The 21km underground section through central London from Paddington to Stratford and Abbey Wood was originally scheduled to open in December 2018, but has faced heavy delays and cost overruns.
Crossrail said that the project’s costs will increase due to programme risks and uncertainties, with the latest projections indicating that between £400m and £650m additional funding could be required, on top of the revised funding package agreed by the mayor of London, government and Transport for London (TfL) in December 2018.
In a notice to the London stock exchange, TfL said that it has agreed with the Department for Transport (DfT) that the original Financing Package will remain in place. TfL and DfT are discussing how these additional costs will be funded.
“The Crossrail project has made good progress over recent months as the new plan to complete the Elizabeth Line is implemented by the supply chain,” Wild says.
The entrance to Paddington Crossrail Station
“A key focus during 2019 has been finalising the stations, tunnels, portals and shafts. By the end of the year, Custom House, Farringdon and Tottenham Court Road stations will be complete and the project is on track to finish fit-out of the tunnels in January. The central section will be substantially complete by the end of the first quarter in 2020, except for Bond Street and Whitechapel stations where work will continue.”

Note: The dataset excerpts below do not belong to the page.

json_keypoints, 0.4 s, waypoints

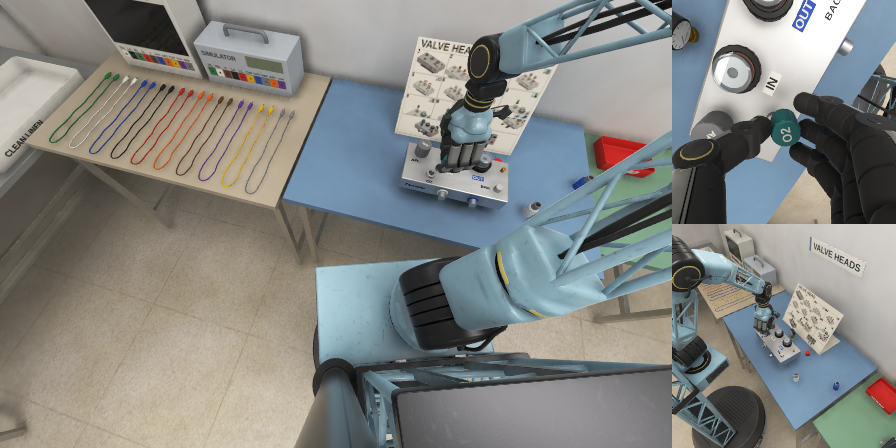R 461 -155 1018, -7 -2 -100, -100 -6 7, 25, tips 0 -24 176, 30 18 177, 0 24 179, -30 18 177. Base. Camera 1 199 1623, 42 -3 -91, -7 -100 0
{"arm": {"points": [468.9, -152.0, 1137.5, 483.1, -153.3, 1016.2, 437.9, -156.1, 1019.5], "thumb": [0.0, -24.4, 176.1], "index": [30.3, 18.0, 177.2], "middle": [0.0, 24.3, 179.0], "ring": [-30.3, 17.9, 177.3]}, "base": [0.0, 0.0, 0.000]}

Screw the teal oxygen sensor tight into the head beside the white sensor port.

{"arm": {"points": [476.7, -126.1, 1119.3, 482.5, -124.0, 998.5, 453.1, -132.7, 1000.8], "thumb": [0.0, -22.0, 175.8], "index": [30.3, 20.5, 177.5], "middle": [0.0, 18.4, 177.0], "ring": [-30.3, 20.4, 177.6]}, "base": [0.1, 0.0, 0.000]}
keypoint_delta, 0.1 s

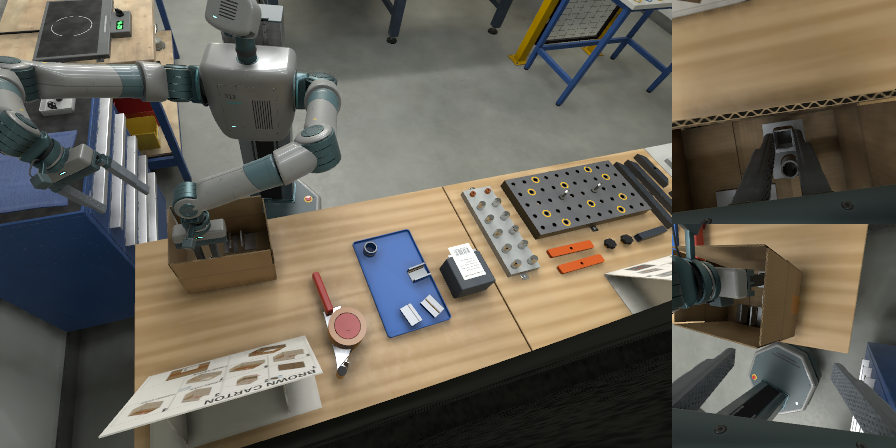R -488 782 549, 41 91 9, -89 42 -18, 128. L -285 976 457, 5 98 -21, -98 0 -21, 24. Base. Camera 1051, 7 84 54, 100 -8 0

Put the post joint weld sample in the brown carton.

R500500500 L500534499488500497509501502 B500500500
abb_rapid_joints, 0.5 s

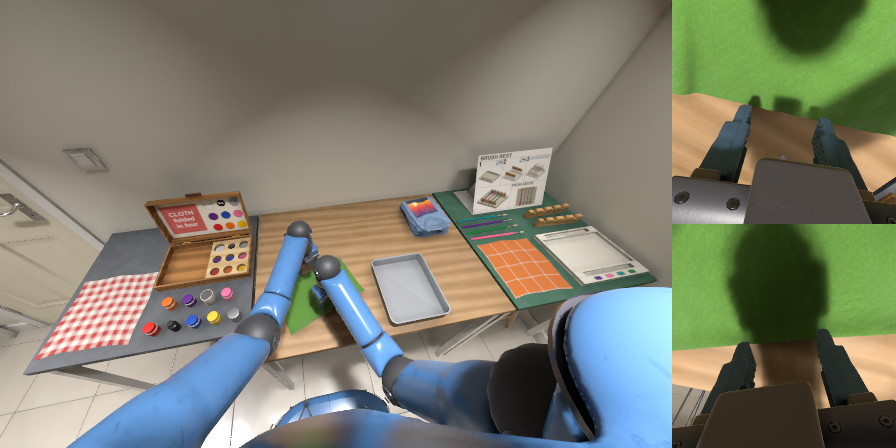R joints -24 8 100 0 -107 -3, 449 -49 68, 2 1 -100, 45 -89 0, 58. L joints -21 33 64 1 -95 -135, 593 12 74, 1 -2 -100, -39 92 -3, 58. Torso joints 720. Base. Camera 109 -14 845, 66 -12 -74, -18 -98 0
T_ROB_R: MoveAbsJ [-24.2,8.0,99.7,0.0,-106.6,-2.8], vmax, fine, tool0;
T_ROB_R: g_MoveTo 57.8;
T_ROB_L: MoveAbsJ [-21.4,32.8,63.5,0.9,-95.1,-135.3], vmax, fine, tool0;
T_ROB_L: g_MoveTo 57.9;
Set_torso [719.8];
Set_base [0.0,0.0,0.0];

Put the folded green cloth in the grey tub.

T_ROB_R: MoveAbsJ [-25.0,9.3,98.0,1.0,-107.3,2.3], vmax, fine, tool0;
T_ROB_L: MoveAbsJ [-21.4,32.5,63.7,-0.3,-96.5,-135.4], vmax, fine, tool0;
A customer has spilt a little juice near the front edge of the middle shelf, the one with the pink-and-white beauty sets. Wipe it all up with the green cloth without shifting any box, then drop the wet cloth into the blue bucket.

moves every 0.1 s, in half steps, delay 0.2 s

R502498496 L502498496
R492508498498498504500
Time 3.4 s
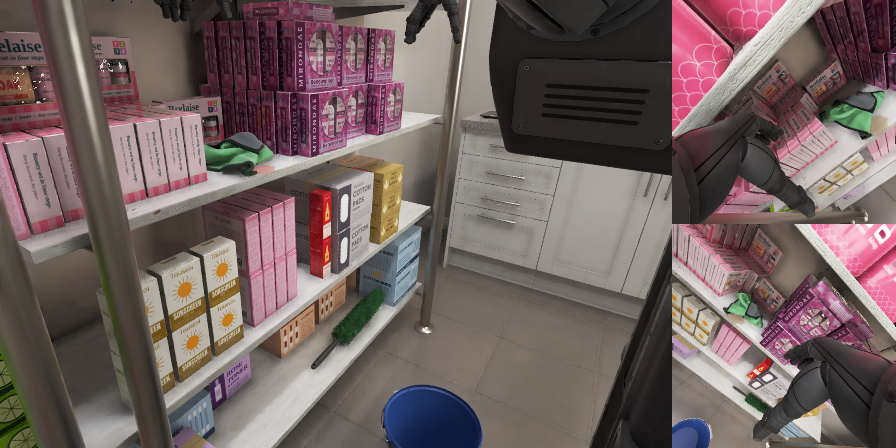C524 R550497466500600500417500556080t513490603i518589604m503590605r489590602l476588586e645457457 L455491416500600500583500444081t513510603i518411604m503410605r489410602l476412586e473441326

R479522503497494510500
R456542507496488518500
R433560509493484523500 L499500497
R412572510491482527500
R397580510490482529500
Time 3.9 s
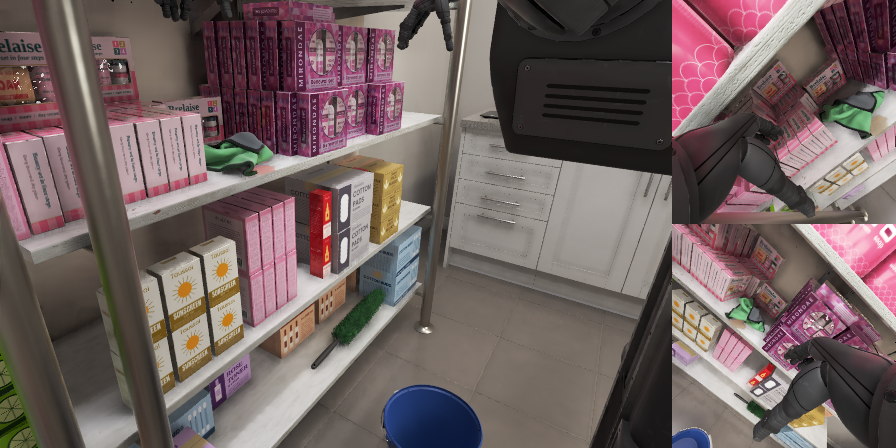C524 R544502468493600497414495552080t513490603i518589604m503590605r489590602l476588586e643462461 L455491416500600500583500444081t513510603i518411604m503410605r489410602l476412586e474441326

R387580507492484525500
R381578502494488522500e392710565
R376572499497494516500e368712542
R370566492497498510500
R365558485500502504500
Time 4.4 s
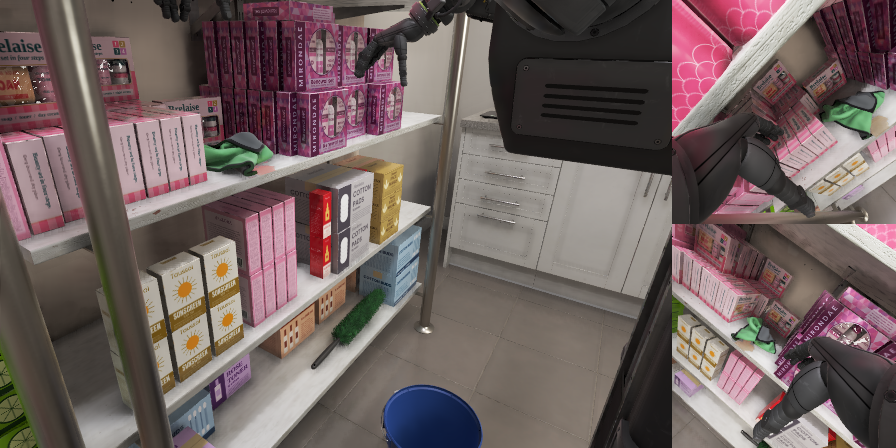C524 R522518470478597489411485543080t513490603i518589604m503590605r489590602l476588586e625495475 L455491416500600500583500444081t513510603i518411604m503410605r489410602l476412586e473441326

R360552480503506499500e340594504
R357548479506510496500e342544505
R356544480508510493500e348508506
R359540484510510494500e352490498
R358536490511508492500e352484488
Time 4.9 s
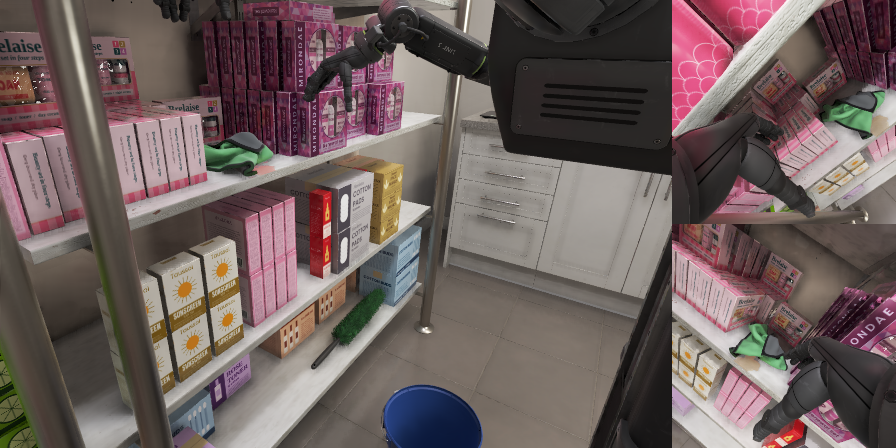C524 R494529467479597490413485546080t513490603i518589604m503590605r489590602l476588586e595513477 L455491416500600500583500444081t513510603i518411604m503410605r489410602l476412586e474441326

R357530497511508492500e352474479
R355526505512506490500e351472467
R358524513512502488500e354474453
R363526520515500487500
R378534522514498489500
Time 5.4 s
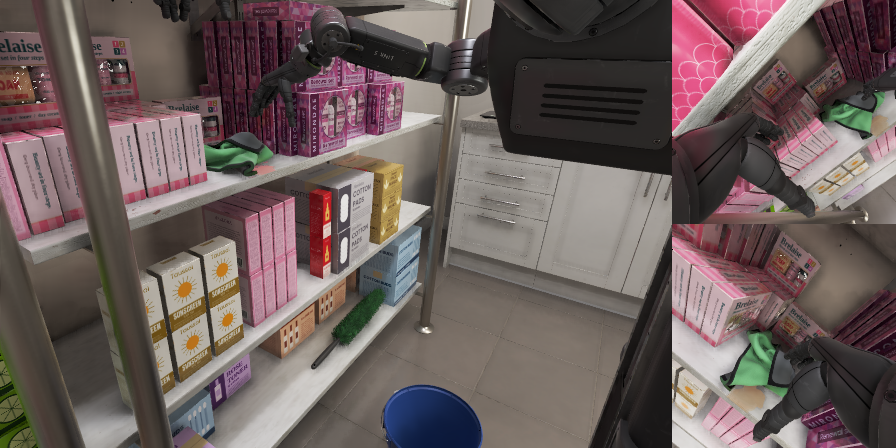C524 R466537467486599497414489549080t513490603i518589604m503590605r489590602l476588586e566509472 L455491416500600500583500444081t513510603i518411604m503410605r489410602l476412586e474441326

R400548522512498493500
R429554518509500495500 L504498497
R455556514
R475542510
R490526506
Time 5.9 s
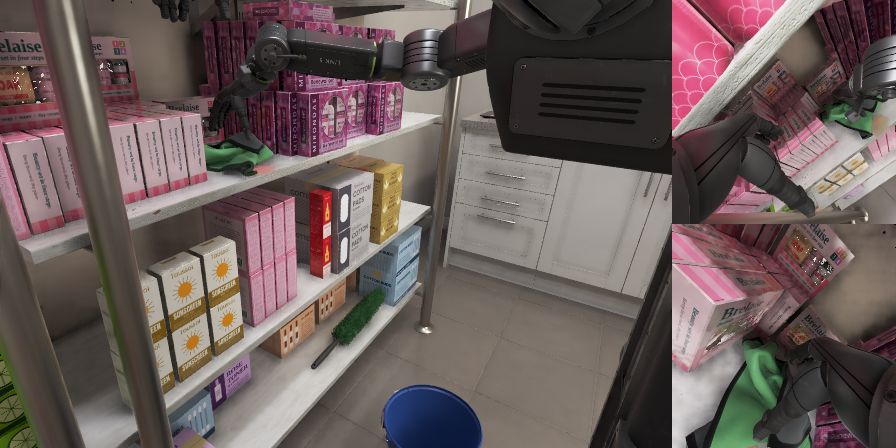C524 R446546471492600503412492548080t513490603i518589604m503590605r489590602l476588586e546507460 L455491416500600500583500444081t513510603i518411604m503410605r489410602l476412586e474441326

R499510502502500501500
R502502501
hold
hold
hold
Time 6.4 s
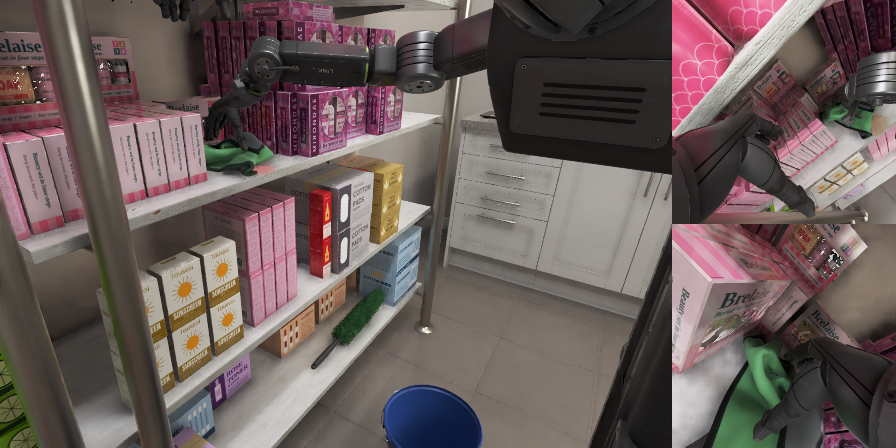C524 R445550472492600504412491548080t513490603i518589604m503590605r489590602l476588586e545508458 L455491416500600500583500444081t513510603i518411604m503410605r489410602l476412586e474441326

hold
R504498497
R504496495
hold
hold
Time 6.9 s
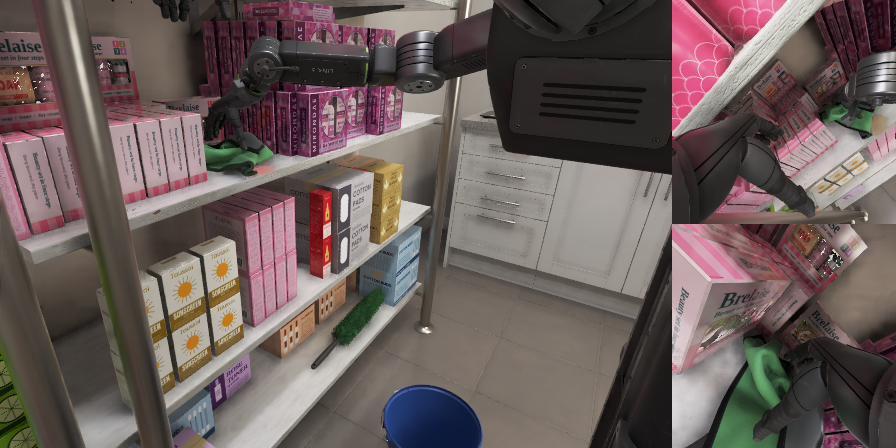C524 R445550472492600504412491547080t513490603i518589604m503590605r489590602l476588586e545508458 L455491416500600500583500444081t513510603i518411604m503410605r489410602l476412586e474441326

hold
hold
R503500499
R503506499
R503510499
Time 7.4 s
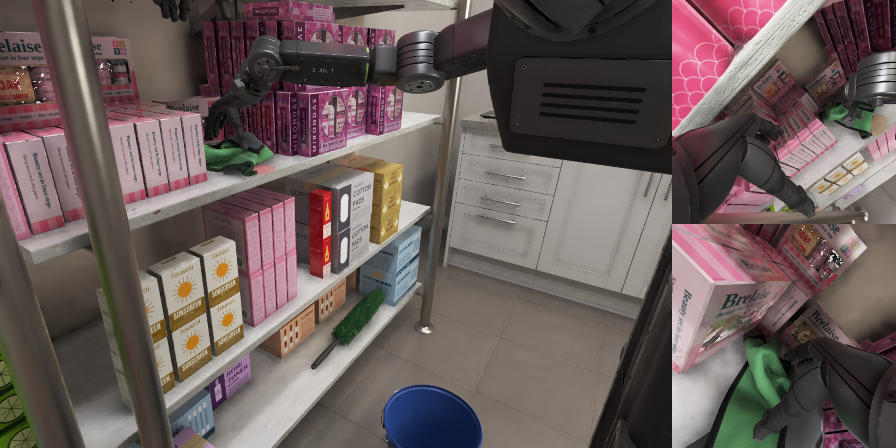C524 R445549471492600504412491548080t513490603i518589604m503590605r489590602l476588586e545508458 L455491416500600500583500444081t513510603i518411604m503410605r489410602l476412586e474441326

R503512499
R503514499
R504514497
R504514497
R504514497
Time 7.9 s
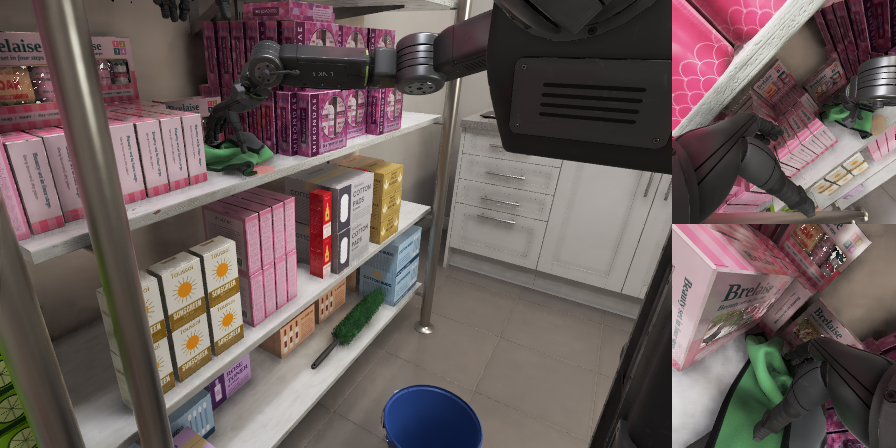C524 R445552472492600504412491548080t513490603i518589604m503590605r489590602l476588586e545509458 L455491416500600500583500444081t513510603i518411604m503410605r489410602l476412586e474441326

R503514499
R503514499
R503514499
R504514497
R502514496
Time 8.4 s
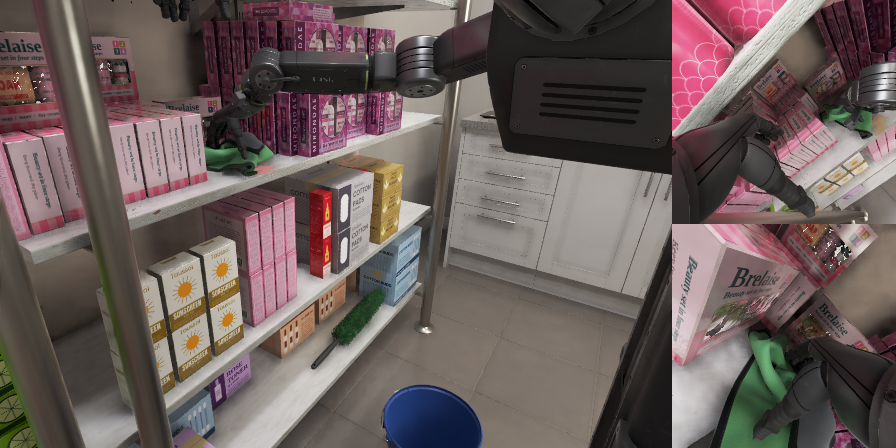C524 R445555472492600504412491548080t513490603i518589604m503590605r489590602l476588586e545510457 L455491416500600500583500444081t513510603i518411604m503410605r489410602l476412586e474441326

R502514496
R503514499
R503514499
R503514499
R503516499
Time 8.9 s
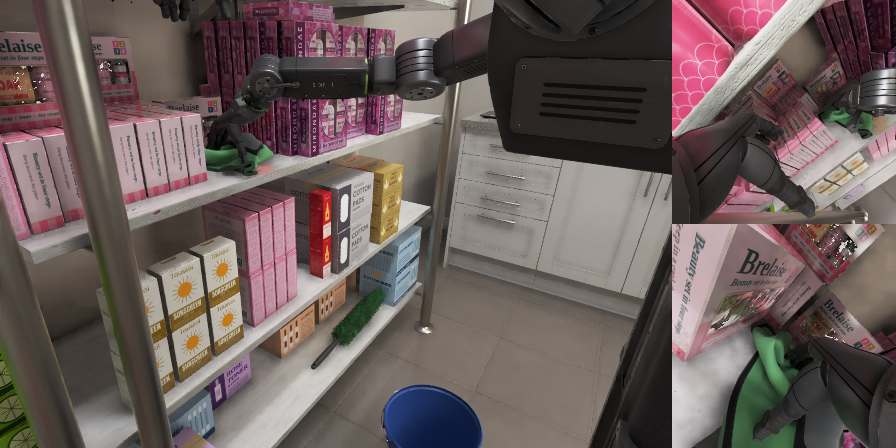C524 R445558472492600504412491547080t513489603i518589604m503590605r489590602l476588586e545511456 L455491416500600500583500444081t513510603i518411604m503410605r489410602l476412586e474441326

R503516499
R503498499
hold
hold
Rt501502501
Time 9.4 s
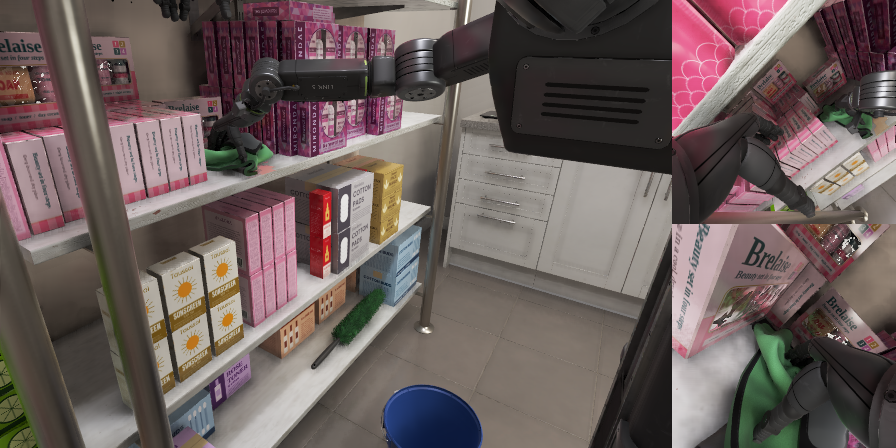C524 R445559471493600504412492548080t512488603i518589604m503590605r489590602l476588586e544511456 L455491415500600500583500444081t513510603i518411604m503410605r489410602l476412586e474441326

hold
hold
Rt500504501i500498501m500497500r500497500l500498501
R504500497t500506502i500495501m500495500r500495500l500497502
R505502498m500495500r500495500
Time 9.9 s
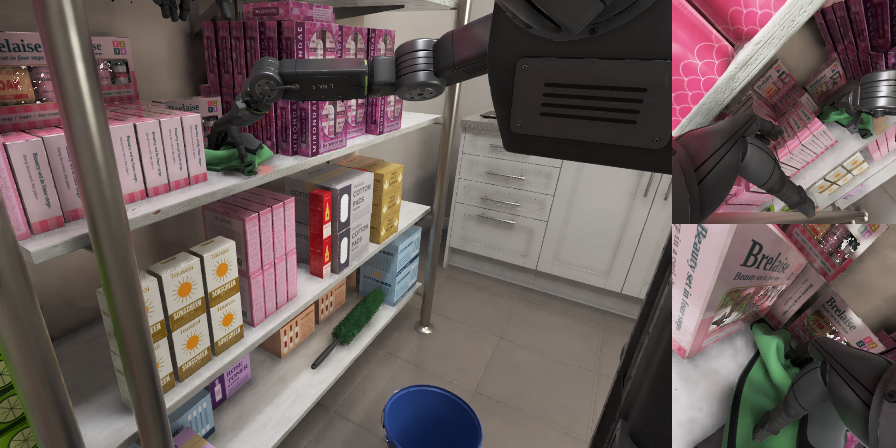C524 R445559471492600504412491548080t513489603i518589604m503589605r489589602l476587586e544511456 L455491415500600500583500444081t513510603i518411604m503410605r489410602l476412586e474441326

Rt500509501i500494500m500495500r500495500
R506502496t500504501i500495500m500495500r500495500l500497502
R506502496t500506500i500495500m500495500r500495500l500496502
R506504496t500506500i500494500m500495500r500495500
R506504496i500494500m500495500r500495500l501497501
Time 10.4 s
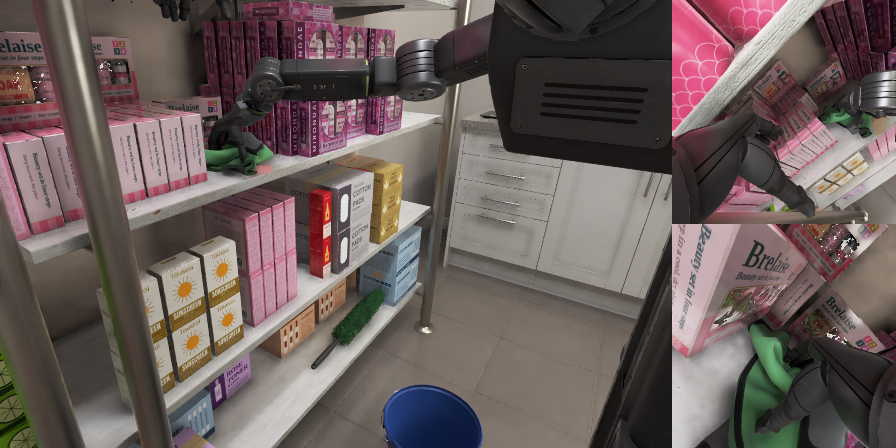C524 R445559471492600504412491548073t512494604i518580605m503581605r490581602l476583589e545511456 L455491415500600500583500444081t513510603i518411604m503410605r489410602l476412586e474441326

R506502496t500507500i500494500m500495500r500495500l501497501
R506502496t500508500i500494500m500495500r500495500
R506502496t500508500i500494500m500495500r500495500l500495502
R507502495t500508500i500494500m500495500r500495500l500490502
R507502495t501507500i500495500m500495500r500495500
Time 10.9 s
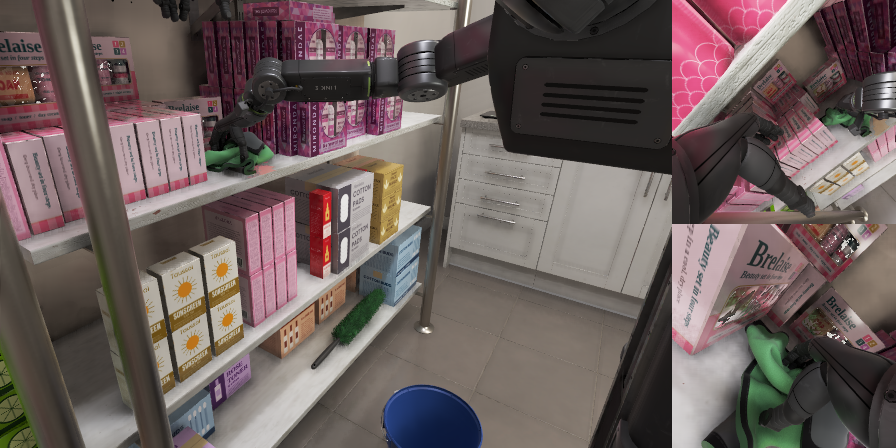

Wild said the two critical paths for the project remain software development for the signalling and train systems, and the complex assurance and handover process for the railway, which both involve safety certification for the Elizabeth line.
“Crossrail Ltd will need further time to complete software development for the signalling and train systems and the safety approvals process for the railway,” he said. “The trial running phase will begin at the earliest opportunity in 2020, and will be followed by testing of the operational railway to ensure it is safe and reliable.”
Crossrail trains are already operating on the mainline network from London Liverpool Street to Shenfield, and from London Paddington to Hayes & Harlington and are due to be extended west to Reading in December.